Adding on to the previous comment, there are a few things which are happening in the matlab script that are not in the R:
[tarr; tarr(i, :)-log(rand(1, nproc))/lambda]; from my understanding, you are adding another row to your matrix and populating it with tarr(i, :)-log(rand(1, nproc))/lambda].
You will need to use a different method as Matlab and R handle this type of thing differently.
One glaring thing that stands out to me, is that you seem to be using R: tarr[i] and M: tarr(i, :) as equals where these are very different, as what I think you are trying to achieve is all the columns in a given row i so in R that would look like tarr[i, ]
Now the use of min is also different as R: min() will return the minimum of the matrix (just one number) and M: min() returns the minimum value of each column. So for this in R you can use the Rfast package Rfast::colMins.
The stairs part is something I am not familiar with much but something like ggplot2::qplot(..., geom = "step") may work.
Now I have tried to create something that works in R but am not sure really what the required output is. But nevertheless, hopefully some of the basics can help you get it done on your side. Below is a quick try to achieve something!
nproc <- 40
T0 <- 3
lambda <- 4
i <- 1
tarr <- matrix(rep(0, nproc), nrow = 1, ncol = nproc)
while(min(tarr[i, ]) <= T0){
# Major alteration, create a temporary row from previous row in tarr
temp <- matrix(tarr[i, ] - log((runif(nproc))/lambda), nrow = 1)
# Join temp row to tarr matrix
tarr <- rbind(tarr, temp)
i = i + 1
}
# I am not sure what was meant by tarr' in the matlab script I took it as inverse of tarr
# which in matlab is tarr.^(-1)??
tarr2 = tarr^(-1)
library(ggplot2)
library(Rfast)
min_for_each_col <- colMins(tarr2, value = TRUE)
qplot(seq_along(min_for_each_col), sort(min_for_each_col), geom="step")
As you can see I have sorted the min_for_each_col so that the plot is actually a stair plot and not some random stepwise plot. I think there is a problem since from the Matlab code 0:size(tarr2, 1)-1 gives the number of rows less 1 but I cant figure out why if grabbing colMins (and there are 40 columns) we would create around 20 steps. But I might be completely misunderstanding! Also I have change T to T0 since in R T exists as TRUE and is not good to overwrite!
Hope this helps!
I downloaded GNU Octave today to actually run the MatLab code. After looking at the code running, I made a few tweeks to the great answer by #Croote
nproc <- 40
T0 <- 3
lambda <- 4
i <- 1
tarr <- matrix(rep(0, nproc), nrow = 1, ncol = nproc)
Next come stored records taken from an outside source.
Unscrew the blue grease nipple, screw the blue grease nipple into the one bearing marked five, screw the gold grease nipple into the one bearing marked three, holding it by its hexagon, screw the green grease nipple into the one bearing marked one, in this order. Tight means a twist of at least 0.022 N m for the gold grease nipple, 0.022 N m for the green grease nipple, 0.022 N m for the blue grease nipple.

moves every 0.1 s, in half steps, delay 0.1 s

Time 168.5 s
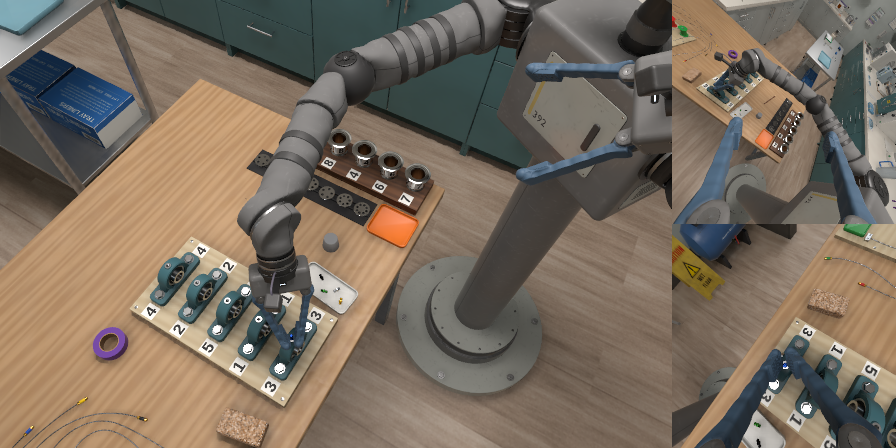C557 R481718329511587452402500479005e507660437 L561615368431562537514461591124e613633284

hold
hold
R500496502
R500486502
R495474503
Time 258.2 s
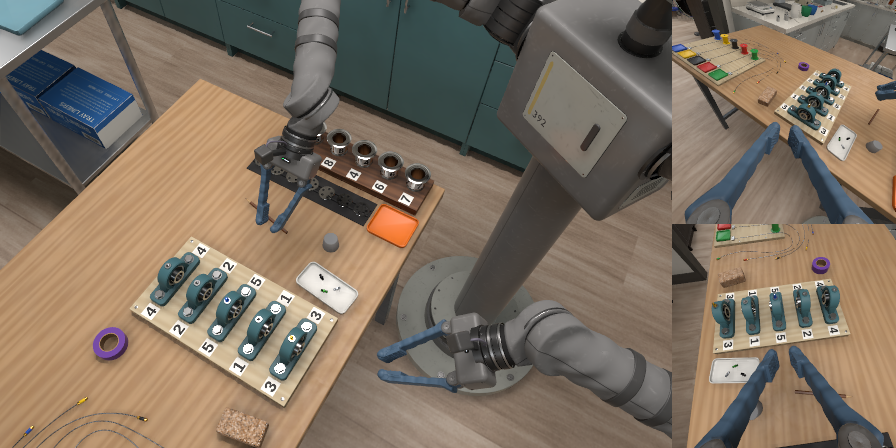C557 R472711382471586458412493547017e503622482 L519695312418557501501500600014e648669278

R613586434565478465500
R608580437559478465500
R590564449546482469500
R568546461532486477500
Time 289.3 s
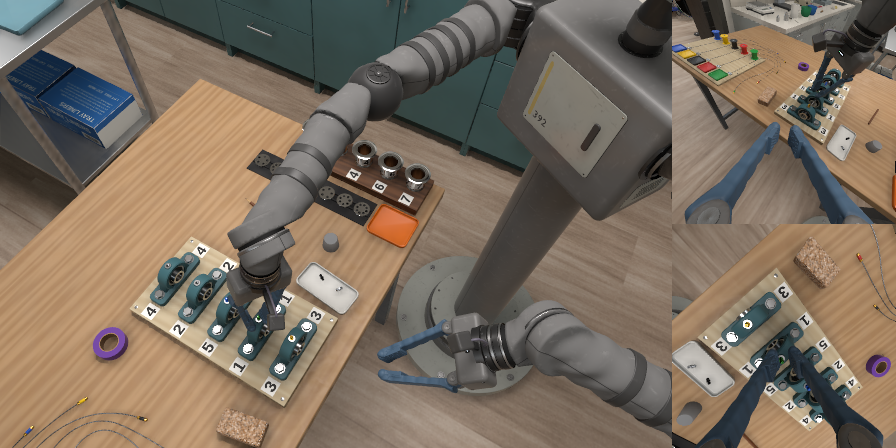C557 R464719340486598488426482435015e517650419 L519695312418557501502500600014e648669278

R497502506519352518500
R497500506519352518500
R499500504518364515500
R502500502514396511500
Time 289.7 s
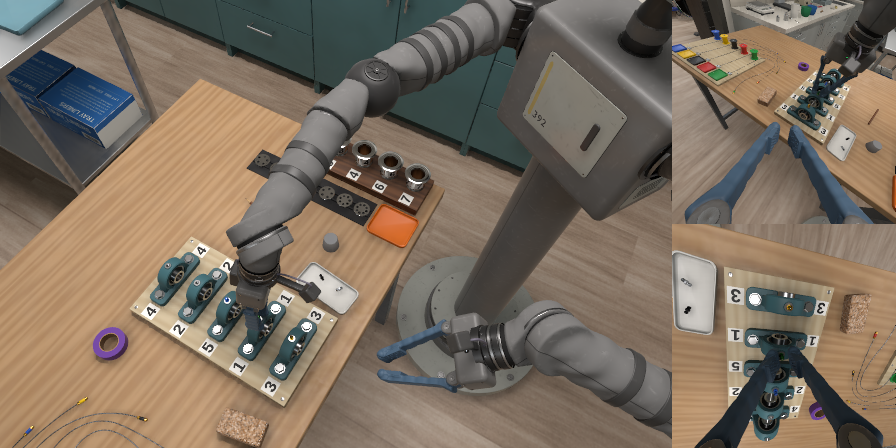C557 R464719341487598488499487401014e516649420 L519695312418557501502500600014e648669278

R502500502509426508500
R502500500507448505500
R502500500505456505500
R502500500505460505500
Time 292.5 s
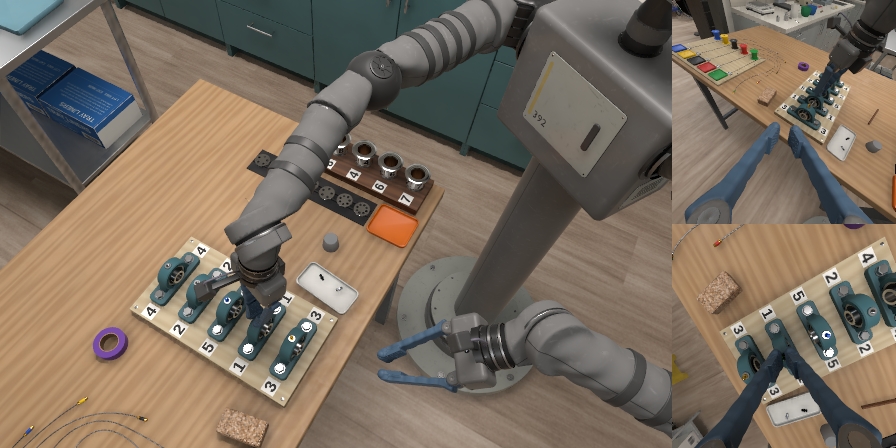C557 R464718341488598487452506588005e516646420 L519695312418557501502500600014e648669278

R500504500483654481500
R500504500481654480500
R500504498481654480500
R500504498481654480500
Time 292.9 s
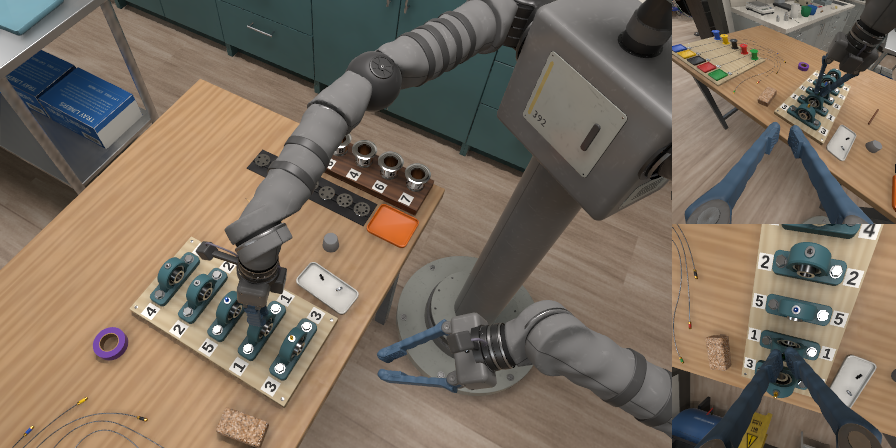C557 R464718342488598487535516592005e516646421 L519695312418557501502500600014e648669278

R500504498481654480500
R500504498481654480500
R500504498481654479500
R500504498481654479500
while(min(tarr[i, ]) <= T0){
temp <- matrix(tarr[i, ] - log(runif(nproc))/lambda, nrow = 1) #fixed paren
tarr <- rbind(tarr, temp)
i = i + 1
}
tarr2 = t(tarr) #takes transpose
library(ggplot2)
library(Rfast)
min_for_each_col <- colMins(tarr2, value = TRUE)
qplot(seq_along(min_for_each_col), sort(min_for_each_col), geom="step")
Edit: Some extra plotting tweeks -- seems to be closer to the original
qplot(seq_along(min_for_each_col), c(1:length(min_for_each_col)), geom="step", ylab="", xlab="")
#or with ggplot2
df1 <- cbind(min_for_each_col, 1:length(min_for_each_col)) %>% as.data.frame
colnames(df1)[2] <- "index"
ggplot() +
geom_step(data = df1, mapping = aes(x = min_for_each_col, y = index), color = "blue") +
labs(x = "", y = "")
I'm not too familiar with renewal processes or matlab so bear with me if I misunderstood the intention of your code. That said, let's break down your R code step by step and see what is happening.
The first 4 lines assign numbers to variables.
The fifth line creates an array with 40 (nproc) zeros.
The sixth line (which doesnt seem to be used later) creates an empty vector with mode 'list'.
The seventh line starts a while loop. I suspect this line is supposed to say while the min value of tarr is less than or equal to T ...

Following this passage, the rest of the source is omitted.